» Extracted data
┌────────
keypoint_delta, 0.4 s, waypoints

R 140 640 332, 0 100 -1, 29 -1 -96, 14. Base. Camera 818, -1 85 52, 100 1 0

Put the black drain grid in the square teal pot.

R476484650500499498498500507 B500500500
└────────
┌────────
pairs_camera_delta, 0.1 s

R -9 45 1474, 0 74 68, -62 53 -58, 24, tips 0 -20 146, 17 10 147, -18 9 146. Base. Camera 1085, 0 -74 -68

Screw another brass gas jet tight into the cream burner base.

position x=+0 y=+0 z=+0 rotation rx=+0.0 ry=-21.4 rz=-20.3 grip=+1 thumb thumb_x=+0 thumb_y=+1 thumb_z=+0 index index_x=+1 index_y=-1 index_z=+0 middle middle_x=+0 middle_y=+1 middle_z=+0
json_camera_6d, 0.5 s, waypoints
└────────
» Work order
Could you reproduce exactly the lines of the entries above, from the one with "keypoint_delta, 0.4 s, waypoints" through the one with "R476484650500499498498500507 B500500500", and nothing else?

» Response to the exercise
keypoint_delta, 0.4 s, waypoints

R 140 640 332, 0 100 -1, 29 -1 -96, 14. Base. Camera 818, -1 85 52, 100 1 0

Put the black drain grid in the square teal pot.

R476484650500499498498500507 B500500500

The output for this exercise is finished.